The evaluation of alternative rollout approaches is a good addition.
Thanks!
it does have serious implications on the core functioning of the network. So security considerations need to be further specified.
It’s vague, what kind of considerations are you looking for here? The network continues to function the same, but we could end up having lots of BCH dust UTXOs which would carry tokens, and with them economic value. We can even have lots of dust UTXOs now, but there’s no utility in having them other than to spam the network. It would cost only 5460 BCH (about $3m) to spam the network with 1b UTXOs. I understand that there are entities who’d like to see BCH fail, so why haven’t they attacked BCH in such a way? Maybe because they know it would be a futile attack because:
-
We can scale to more than 1T UTXOs and for 1T it becomes infeasible due to attack requiring about a quarter of BCH supply.
- Miners can respond and quickly adjust the dust limit should there be evidence of such an attack
- Withstanding such an attack would actually benefit holders because the attacker would have to purchase the BCH, and withstanding the attack would be good PR for BCH
If it will not be an attack but the aggregate market demand for tokens which ends up locking 5m BCH into 1T token UTXOs then I will be celebrating that on my yacht which I will have bought for 1 BCH.
Besides the workload increase for node developers, the only listed cost is that “BCH will get more adoption”.
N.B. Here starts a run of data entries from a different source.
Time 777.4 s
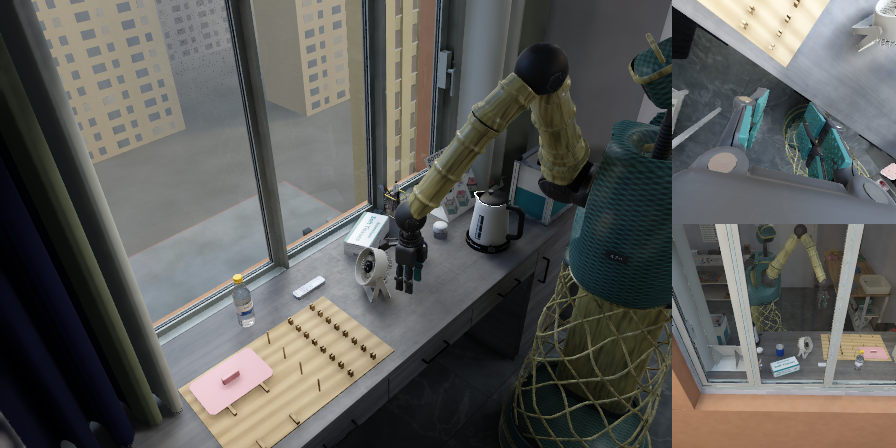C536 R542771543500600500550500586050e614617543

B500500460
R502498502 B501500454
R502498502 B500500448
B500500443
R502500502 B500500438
What if it really is the only one? How hard do I have to try find others before giving up? We cannot invent problems to satisfy the expectation that there have to be problems. I don’t like complexity, that’s why this proposal appealed to me in the first place, because it so simple, cheap, and easy to reason about. Lots of potential impact at a low cost – yes please!
If you can think of any other costs then I’ll be happy to either dispute them or add them to the list if I fail to dispute them. Maybe this one should be turned to (-) for some stakeholders: “This functionality will enable competition from within our ecosystem.”